En opeens was daar, in 2008, het debuutalbum van danceact Hercules and Love Affair. Of eigenlijk was daar eerst de meesterlijke single Blind, met medewerking van Anthony (“and the Johnsons”) Hegarty. Pitchfork riep de track uit tot beste single van 2008, en tot een van de 20 beste van het decennium, en muziekcritici buitelden over elkaar heen met superlatieven over de combinatie van theatrale zang en dansbare beats.
De band heeft sindsdien uitgebreid getourd, en brengt deze maand het vervolgalbum Blue Songs uit. De band (eigenlijk een variërend gezelschap) rondom de New Yorkse DJ Andy Butler komt uit de DFA-stal van James Murphy. Muzikaal is het echter wat braver dan de punkfunk waar dit label meestal mee is geassocieerd: de nadruk ligt op disco, niet op gruizigheid.
Drie elementen
Een track op Blue Songs bestaat over het algemeen uit drie elementen, waarvan er minstens twee goed of opvallend moeten zijn om de track te kunnen dragen: de beats, de vocalist, en de melodieën. Op openingstrack Painted Eyes werken de vocalist en de melodie bijvoorbeeld erg goed, terwijl de beats minder spannend zijn. Vervolg My House scoort dan weer op geen van de drie punten. De funk van Answers Come in Dreams verbloemt weer het feit dat de vocalist wat zwakker is, de track erna heeft weer weinig spannends, titeltrack Blue Songs werkt qua vocalist en beats maar niet qua melodie, enzovoorts enzovoorts.
Waar op het debuutalbum alledrie over het algemeen tegelijk goed waren, zit in dit geval meestal in elke track wel een zwaktepunt.

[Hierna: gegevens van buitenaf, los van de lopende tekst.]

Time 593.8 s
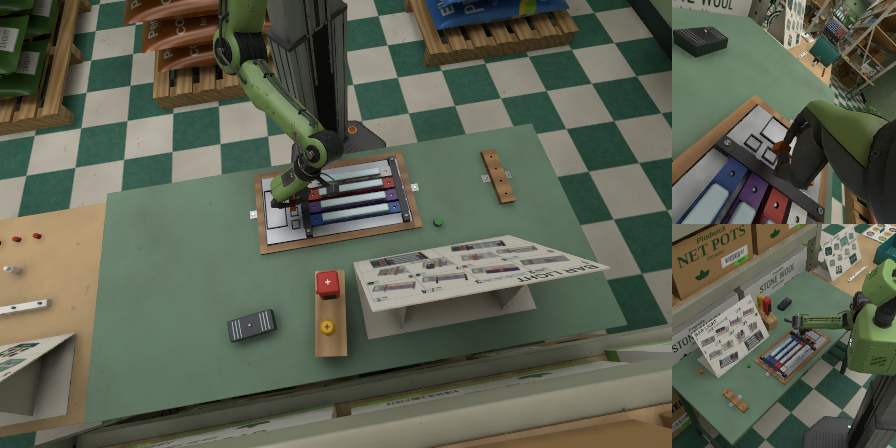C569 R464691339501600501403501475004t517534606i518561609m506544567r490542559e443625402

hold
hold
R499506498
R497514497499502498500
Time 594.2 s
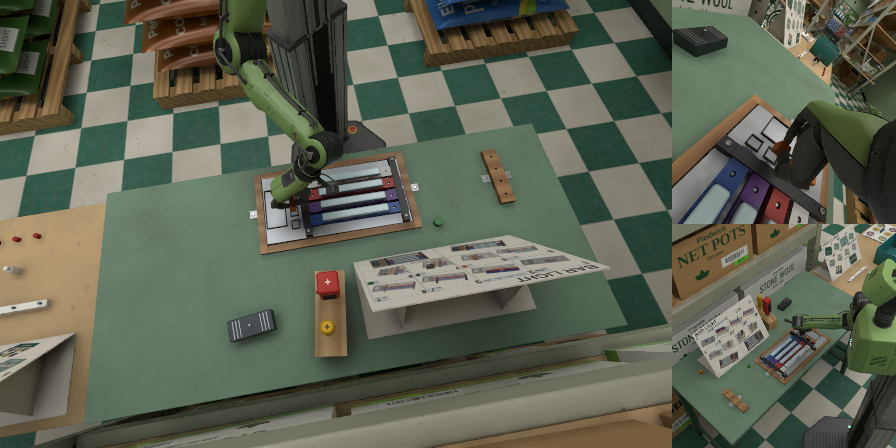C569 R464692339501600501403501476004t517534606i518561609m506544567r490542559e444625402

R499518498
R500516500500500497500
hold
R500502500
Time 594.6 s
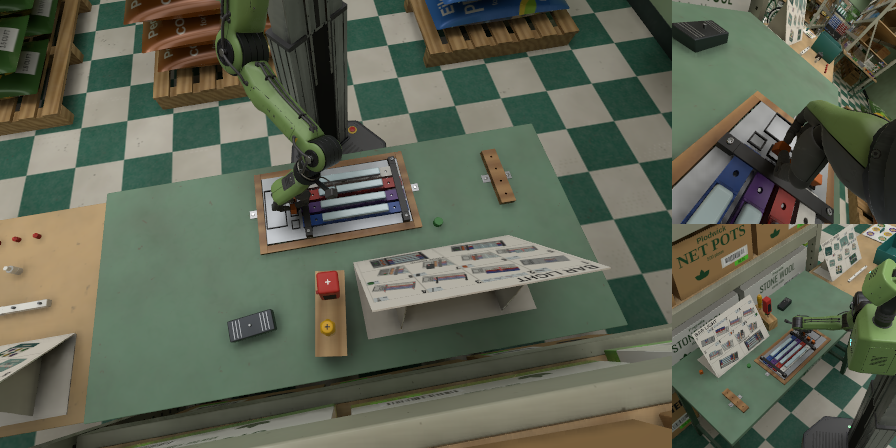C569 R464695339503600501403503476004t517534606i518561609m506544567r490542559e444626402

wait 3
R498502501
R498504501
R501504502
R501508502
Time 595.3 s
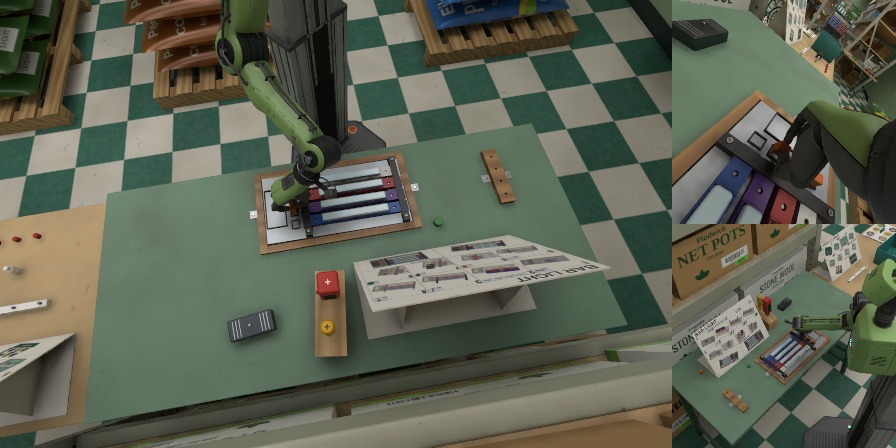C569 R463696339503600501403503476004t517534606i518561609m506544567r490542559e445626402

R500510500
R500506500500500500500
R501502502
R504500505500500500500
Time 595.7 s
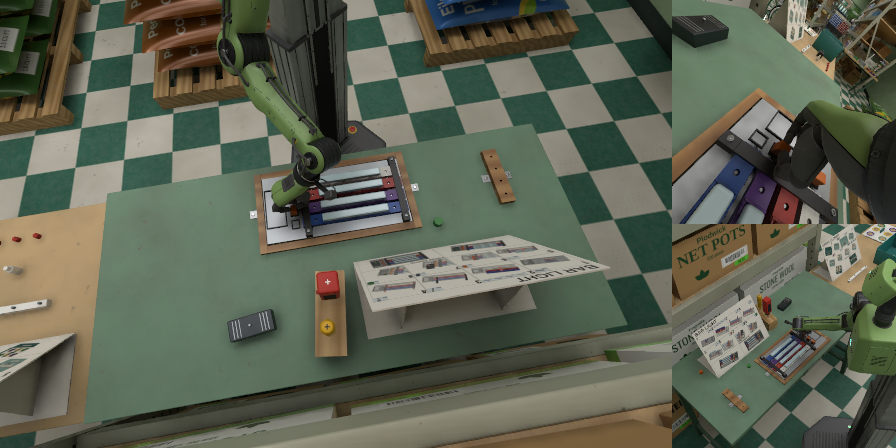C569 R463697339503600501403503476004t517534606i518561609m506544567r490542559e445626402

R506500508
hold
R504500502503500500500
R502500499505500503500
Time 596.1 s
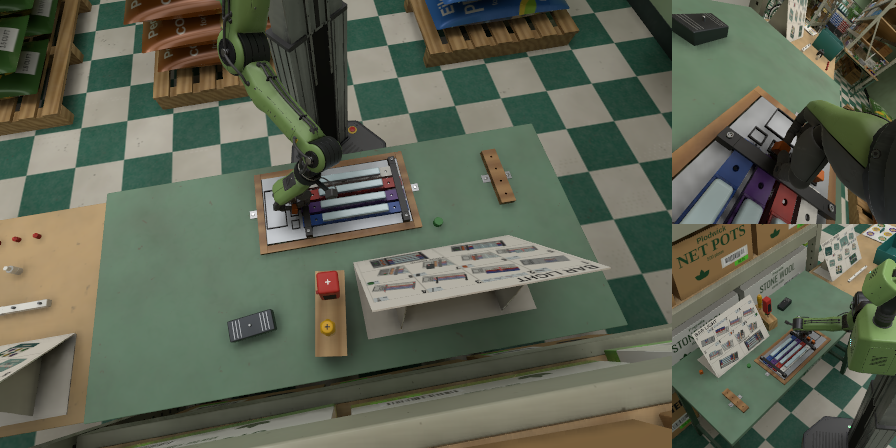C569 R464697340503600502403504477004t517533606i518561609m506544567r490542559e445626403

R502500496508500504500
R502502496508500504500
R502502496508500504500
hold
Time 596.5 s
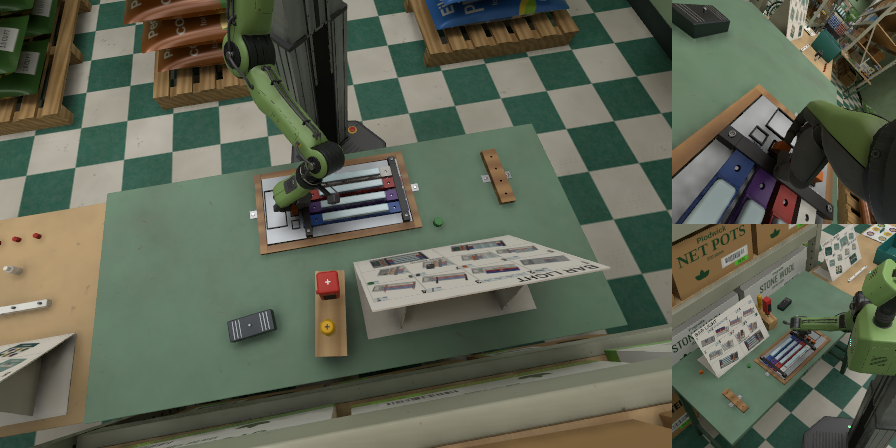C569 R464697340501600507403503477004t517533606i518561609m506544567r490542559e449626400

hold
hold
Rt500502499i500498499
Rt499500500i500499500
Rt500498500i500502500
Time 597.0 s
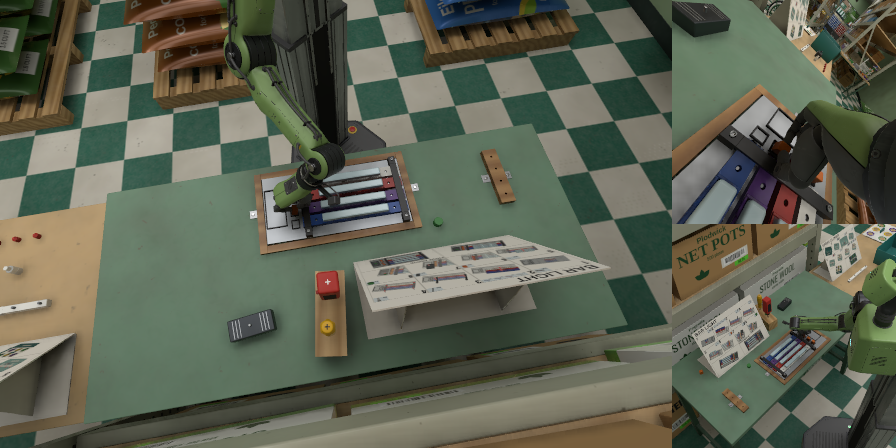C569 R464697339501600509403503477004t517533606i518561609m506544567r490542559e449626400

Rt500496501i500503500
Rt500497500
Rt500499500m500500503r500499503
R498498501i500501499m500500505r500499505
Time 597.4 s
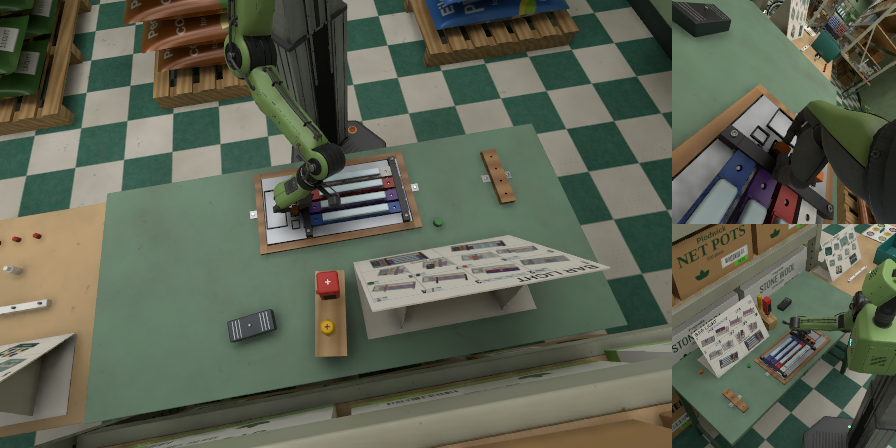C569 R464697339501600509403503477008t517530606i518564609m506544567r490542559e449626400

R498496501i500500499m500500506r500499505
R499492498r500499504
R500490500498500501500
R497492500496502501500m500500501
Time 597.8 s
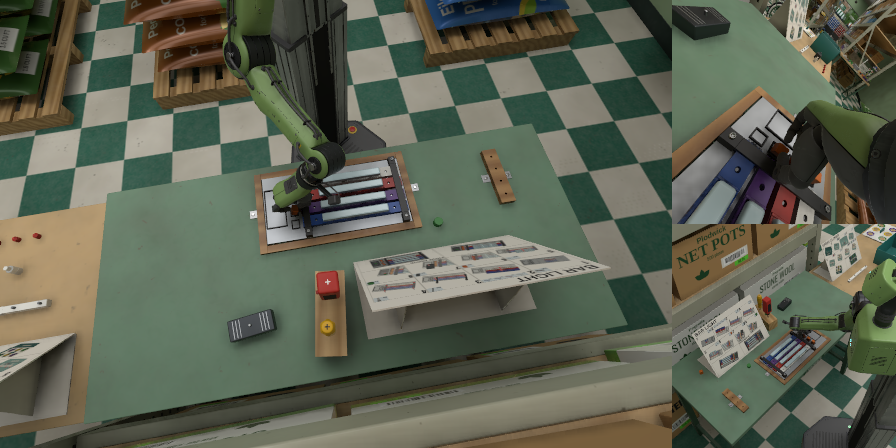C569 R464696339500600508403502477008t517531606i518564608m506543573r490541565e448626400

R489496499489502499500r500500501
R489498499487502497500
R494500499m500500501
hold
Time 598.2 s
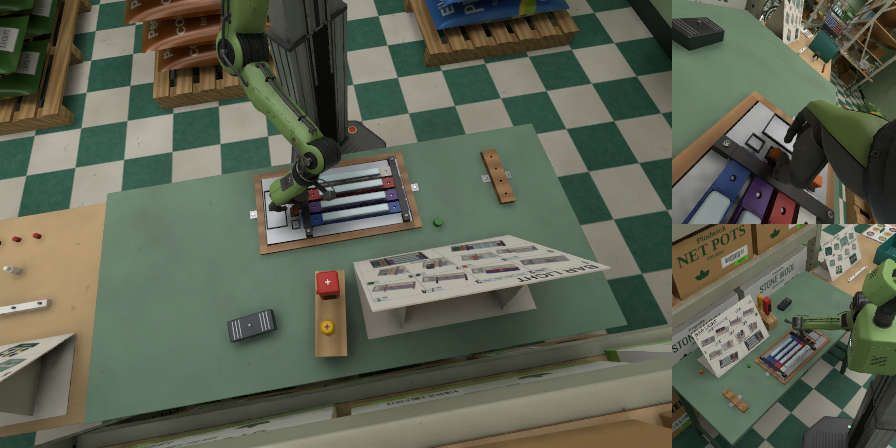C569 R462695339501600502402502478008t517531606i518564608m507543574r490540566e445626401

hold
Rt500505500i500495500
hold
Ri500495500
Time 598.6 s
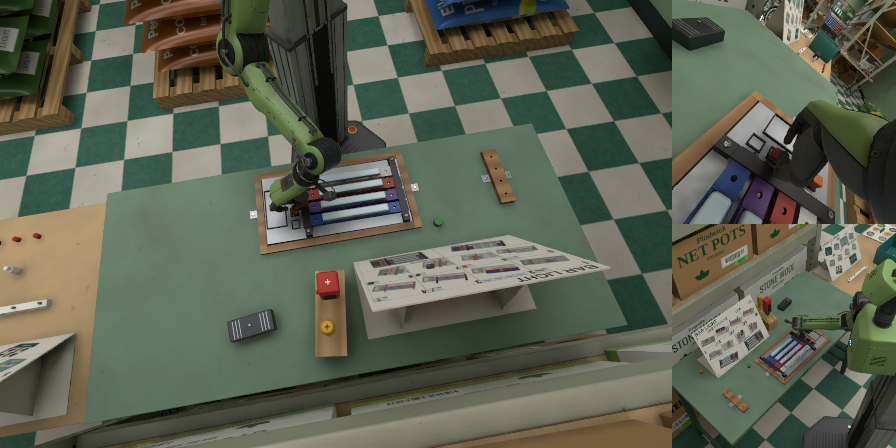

Over het algemeen zijn de vocalisten niet van het kaliber Anthony. In plaats hiervan zijn voor het merendeel minder bekende en minder interessante krachten ingehuurd. Het constante afwisselen gaat hier ook ten koste van de identiteit van de band zelf, een probleem dat live werd opgelost door met één of twee vocalisten te touren. Wat ook begint te wringen is de obsessie met een relatief vast aantal beats per minuut, hetgeen het moeilijk maakt om het gevoel van eenheidsworst te ontlopen.
Blue Songs is wellicht een tussenalbum, waarop Butler en co. proberen hun identiteit te vinden na het succes van het debuutalbum. Een wat vastere en betere vocale invulling en sterker songmateriaal, zonder met elk liedje per se de dansvloer tevreden te willen houden, zou het potentieel (dat er absoluut is) wat beter tot uiting kunnen doen komen.